I’m trying to use a Prototype.js’ Form.element.observer to do some ajax on a web application. The same observer is applied to several inputs in a form (not all of them). The observer triggers an ajax that serializes the form, sends it, and ultimately replaces the form itself with a new version from the server.
For example – say there’s a country select. When a country is selected, the form is serialized, sent to the server, and the server responds with a new form, with the country selected, and a new dropdown for choosing the province, which wasn’t visible before. This new form replaces the old one, and a new set of observers is put in place (so one can choose a province and get a city select, etc)
This works ok in FF, Chrome and Safari. On IE, however, I’m having trouble with the selects. Once I click on a select, the page “loops forever”; the form is requested & replaced over and over, forever.
I strongly suspect this is related to the following piece of documentation on Form.element.observer:
This triggers the callback when the form field’s value (according to Form.Element.getValue) changes. (Note that when the value actually changes can vary from browser to browser, particularly with select boxes.)

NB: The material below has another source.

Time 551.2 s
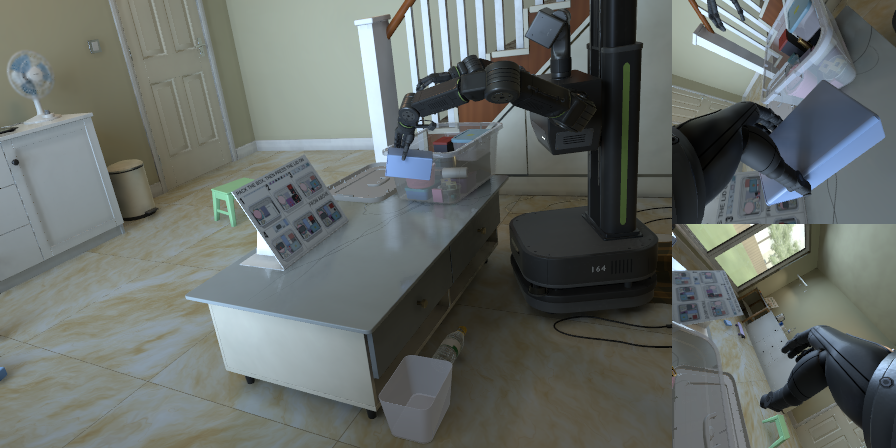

In other words, in most browsers, the getValue property changes when someone clicks on a select’s option. I suspect on IE it behaves differently (by simply hovering over the options, no need to click on them).
Has someone found a way to “observe” a select on IE with prototype.js in a way that only triggers the callback when one of its options are really selected, as with the other browsers?
Using
$('selectbox').observe('change', handlefunction)works cross-browser as far as I’ve tested (FF 3.6+, IE 7+, Chrome 4+).I have actually gotten into problems with IE using
Element.observe('selectbox', 'change', handlefunction)as that seems to fire before the value in the selectbox is actually changed.